The doll is much the same as it was in 1957 when Ruth Handler discovered it while visiting Switzerland with her husband and children. She was looking for a grown-up doll for her daughter, Barbara. Ms Handler could only find baby dolls until she saw a doll named Lili in a shop window. Lili was based on a racey cartoon character that was appearing in a German magazine at the time. Nevertheless, Handler found something interesting about the doll; she bought it , and back home in America brought out her own, homogenized version of it, carefully avoiding any hint of Lili’s scandalous past, and it has since become a thriving industry, carrying its parent company, Mattel, well into the black for decades. The early Barbies are today, not surprisingly, collector’s items–costing in the thousands of dollars when you can find them in their original, mint condition.

Much has been made of how Barbie has become a fetish, a quasi-religious icon for a kind of unattainable female perfection; the styrene catalyst for obsessions about body image. She is forever young America, shopping, clueless, ready to pageant.

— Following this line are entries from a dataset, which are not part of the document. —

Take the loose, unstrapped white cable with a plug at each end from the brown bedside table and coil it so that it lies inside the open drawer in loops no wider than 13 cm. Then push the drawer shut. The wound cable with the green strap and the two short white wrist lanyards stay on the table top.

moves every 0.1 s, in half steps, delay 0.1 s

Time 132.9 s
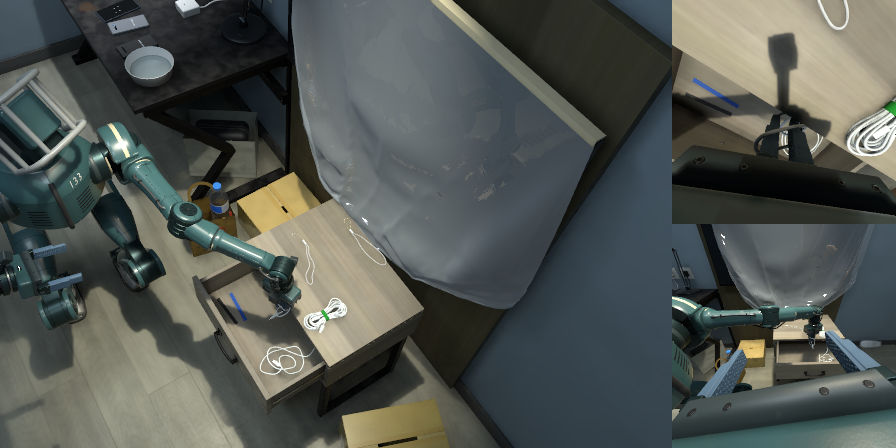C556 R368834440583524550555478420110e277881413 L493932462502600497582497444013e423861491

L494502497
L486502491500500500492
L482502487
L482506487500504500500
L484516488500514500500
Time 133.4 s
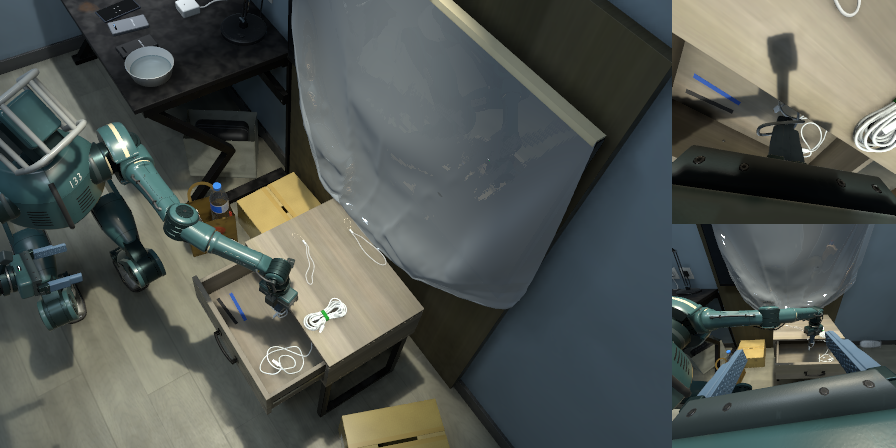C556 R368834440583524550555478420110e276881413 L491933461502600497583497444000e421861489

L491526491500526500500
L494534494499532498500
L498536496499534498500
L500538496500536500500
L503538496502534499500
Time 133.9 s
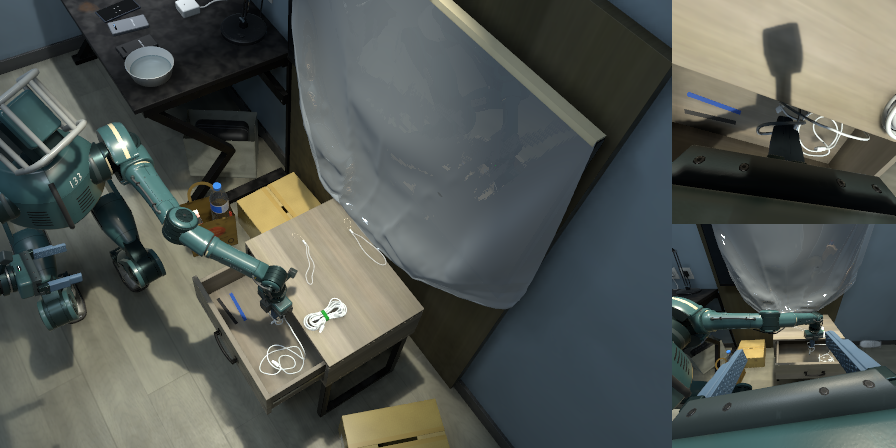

And yet, and yet, millions and millions of copies of her are sold every year. And the Barbie website has taken great pains to tells us that she will remain a continuing subtext in American culture by placing her, and her permutating fashion styles, on the timelines of national and international events. So, for a million dollars, can you tell me who in 1989 was wearing a specially tailored and decorated army uniform that goes from daytime wear to evening galas in 1989, when the Berlin Wall collapsed, the Exxon Valdez ran aground, Mili Vanili was exposed, and General Colin Powell became the first African American Chairman of the Joint Chiefs of Staff? I think I already know what your final answer will be.